I work at an engineering firm, and that's how most engineers understand it.


Visual Studio is probably way more than 25GB, and it's 2020 still.


Depends on what packages you install, but my VS 2019 install folder is 2.5GB.


My VS folder itself is 4.1GB, but there are tons of other stuff that gets installed too. I know I downloaded about 28GB on my first install.


:) Before I read the link, I was thinking about a text editor I would keep on my rescue floppy disks. The method of distribution was typing the assembly out of the November 15, 1988 edition of PC Magazine.

http://texteditors.org/cgi-bin/wiki.pl?Ted

https://books.google.com/books?id=yFs-_3jT-5kC&pg=PA281


She's not as small as she used to be (Currently sitting at 61.1MB and has been over 30MB since 3.0) but to put that in perspective, that's smaller than the binaries for Half-Life 2 and even Half-Life 1. The release binary is even smaller at 33.5MB!


Having a little bit of discipline is all that's needed.


Or is a better question, what the hell is going on in other programs to cause them to be so gigantic?


Because some developers and project managers like, tolerate or even encourage complexity. I've read this comment on hackernews once about it, and it seems to be true.

There is Wirth's law ("software is getting slower more rapidly than hardware is becoming faster").

Generally, developers don't like performance, for some weird reason.

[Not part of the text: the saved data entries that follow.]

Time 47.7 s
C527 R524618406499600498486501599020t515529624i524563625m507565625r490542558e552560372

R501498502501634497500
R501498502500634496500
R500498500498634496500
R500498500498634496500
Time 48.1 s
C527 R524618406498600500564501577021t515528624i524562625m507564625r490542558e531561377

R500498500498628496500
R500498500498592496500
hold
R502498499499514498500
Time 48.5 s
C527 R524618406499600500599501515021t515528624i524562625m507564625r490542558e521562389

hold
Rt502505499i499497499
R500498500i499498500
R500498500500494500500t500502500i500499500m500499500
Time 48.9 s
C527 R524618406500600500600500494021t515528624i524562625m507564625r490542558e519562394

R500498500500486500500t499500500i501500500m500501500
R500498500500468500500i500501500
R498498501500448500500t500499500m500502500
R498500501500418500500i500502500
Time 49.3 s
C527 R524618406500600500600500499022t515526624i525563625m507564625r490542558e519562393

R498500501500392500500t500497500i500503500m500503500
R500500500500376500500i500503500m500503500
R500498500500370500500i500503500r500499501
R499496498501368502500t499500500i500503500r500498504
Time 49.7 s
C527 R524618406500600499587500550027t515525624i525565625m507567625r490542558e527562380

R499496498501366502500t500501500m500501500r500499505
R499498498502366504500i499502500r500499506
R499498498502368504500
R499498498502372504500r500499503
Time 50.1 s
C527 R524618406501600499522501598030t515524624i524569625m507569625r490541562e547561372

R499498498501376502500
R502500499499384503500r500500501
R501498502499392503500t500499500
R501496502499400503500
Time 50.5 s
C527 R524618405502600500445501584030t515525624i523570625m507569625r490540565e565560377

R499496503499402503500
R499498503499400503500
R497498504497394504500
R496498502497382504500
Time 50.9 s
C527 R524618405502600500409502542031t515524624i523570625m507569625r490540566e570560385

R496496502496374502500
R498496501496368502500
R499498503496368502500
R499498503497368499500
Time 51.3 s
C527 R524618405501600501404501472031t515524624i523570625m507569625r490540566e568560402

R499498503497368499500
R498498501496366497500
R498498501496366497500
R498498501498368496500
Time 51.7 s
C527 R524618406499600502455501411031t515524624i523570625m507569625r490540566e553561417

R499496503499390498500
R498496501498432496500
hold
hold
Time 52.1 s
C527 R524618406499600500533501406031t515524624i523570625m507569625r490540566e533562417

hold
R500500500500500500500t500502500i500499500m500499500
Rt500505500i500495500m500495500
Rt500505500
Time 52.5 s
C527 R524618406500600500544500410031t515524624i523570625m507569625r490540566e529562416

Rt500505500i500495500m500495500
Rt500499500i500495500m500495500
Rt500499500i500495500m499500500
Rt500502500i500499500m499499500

The 97% Knuth quote might have played a major role, unfortunately it doesn't apply to game development at all. It's always a compromise between speed and code size.

For the rest, too many developers are not educated about electronics or physics, and often disregard important topics like memory management and data structures. But computer science always is complex. The generalization of garbage collected languages is also a big problem (see Minecraft)

Another problem is the lack of discipline and OSHA-like regulations in software development. The software industry is too anarchic and liberal-minded (Silicon Valley-style venture capitalism has a lot to do with this). It results in a lot of work being easily thrown away.


By not having massive dependencies?


Well, if you had massive dependencies you'd probably look at consuming them as shared libraries making your binary smaller than if you rolled your own solution, right?

The fact that the Godot editor includes the Godot runtime along with its own UI- and graphics stack (if I'm not mistaken?) in such a small bundle makes this even more impressive to me.


Godot has many parts besides the UI and graphics stack, and most of its dependencies vendored and statically linked. See the thirdparty folder for a list: https://github.com/godotengine/godot/tree/master/thirdparty

The official binaries include everything, but many of the larger bits are optional and can be disabled during build time to reduce the size of the executable: https://docs.godotengine.org/en/stable/development/compiling...


There's very little in the way of media or other assets -- it's all just code.